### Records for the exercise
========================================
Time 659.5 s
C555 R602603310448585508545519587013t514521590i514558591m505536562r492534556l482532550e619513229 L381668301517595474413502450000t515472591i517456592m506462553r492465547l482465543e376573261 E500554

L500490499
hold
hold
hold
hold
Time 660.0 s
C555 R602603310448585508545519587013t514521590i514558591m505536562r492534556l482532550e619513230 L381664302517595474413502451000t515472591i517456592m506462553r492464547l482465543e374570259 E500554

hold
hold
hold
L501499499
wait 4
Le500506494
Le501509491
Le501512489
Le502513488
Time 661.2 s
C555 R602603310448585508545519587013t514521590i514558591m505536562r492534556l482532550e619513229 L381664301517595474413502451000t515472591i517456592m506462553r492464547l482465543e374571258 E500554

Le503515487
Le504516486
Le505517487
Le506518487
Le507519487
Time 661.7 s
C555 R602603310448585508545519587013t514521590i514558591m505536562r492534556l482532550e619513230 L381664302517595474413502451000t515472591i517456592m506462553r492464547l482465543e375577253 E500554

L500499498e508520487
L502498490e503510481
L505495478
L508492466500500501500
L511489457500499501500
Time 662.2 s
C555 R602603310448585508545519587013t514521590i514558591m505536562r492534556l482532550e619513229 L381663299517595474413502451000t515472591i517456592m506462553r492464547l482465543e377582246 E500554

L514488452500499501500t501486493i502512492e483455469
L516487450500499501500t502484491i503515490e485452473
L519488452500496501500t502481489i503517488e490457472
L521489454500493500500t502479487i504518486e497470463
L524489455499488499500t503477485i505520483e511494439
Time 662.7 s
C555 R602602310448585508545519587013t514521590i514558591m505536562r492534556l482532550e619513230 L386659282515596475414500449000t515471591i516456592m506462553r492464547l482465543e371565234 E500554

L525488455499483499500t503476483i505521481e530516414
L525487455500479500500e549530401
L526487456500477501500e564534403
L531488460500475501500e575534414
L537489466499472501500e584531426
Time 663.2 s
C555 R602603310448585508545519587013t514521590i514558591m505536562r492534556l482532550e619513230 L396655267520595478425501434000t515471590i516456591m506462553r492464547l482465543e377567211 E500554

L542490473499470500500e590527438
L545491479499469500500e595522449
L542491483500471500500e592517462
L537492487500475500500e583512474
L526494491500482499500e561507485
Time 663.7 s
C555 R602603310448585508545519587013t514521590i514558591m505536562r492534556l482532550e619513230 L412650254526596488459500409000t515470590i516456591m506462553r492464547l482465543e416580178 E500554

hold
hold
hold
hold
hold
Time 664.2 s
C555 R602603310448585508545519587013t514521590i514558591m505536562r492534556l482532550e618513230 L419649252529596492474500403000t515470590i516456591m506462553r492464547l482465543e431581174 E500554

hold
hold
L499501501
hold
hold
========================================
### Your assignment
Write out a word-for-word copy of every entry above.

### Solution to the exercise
Time 659.5 s
C555 R602603310448585508545519587013t514521590i514558591m505536562r492534556l482532550e619513229 L381668301517595474413502450000t515472591i517456592m506462553r492465547l482465543e376573261 E500554

L500490499
hold
hold
hold
hold
Time 660.0 s
C555 R602603310448585508545519587013t514521590i514558591m505536562r492534556l482532550e619513230 L381664302517595474413502451000t515472591i517456592m506462553r492464547l482465543e374570259 E500554

hold
hold
hold
L501499499
wait 4
Le500506494
Le501509491
Le501512489
Le502513488
Time 661.2 s
C555 R602603310448585508545519587013t514521590i514558591m505536562r492534556l482532550e619513229 L381664301517595474413502451000t515472591i517456592m506462553r492464547l482465543e374571258 E500554

Le503515487
Le504516486
Le505517487
Le506518487
Le507519487
Time 661.7 s
C555 R602603310448585508545519587013t514521590i514558591m505536562r492534556l482532550e619513230 L381664302517595474413502451000t515472591i517456592m506462553r492464547l482465543e375577253 E500554

L500499498e508520487
L502498490e503510481
L505495478
L508492466500500501500
L511489457500499501500
Time 662.2 s
C555 R602603310448585508545519587013t514521590i514558591m505536562r492534556l482532550e619513229 L381663299517595474413502451000t515472591i517456592m506462553r492464547l482465543e377582246 E500554

L514488452500499501500t501486493i502512492e483455469
L516487450500499501500t502484491i503515490e485452473
L519488452500496501500t502481489i503517488e490457472
L521489454500493500500t502479487i504518486e497470463
L524489455499488499500t503477485i505520483e511494439
Time 662.7 s
C555 R602602310448585508545519587013t514521590i514558591m505536562r492534556l482532550e619513230 L386659282515596475414500449000t515471591i516456592m506462553r492464547l482465543e371565234 E500554

L525488455499483499500t503476483i505521481e530516414
L525487455500479500500e549530401
L526487456500477501500e564534403
L531488460500475501500e575534414
L537489466499472501500e584531426
Time 663.2 s
C555 R602603310448585508545519587013t514521590i514558591m505536562r492534556l482532550e619513230 L396655267520595478425501434000t515471590i516456591m506462553r492464547l482465543e377567211 E500554

L542490473499470500500e590527438
L545491479499469500500e595522449
L542491483500471500500e592517462
L537492487500475500500e583512474
L526494491500482499500e561507485
Time 663.7 s
C555 R602603310448585508545519587013t514521590i514558591m505536562r492534556l482532550e619513230 L412650254526596488459500409000t515470590i516456591m506462553r492464547l482465543e416580178 E500554

hold
hold
hold
hold
hold
Time 664.2 s
C555 R602603310448585508545519587013t514521590i514558591m505536562r492534556l482532550e618513230 L419649252529596492474500403000t515470590i516456591m506462553r492464547l482465543e431581174 E500554

hold
hold
L499501501
hold
hold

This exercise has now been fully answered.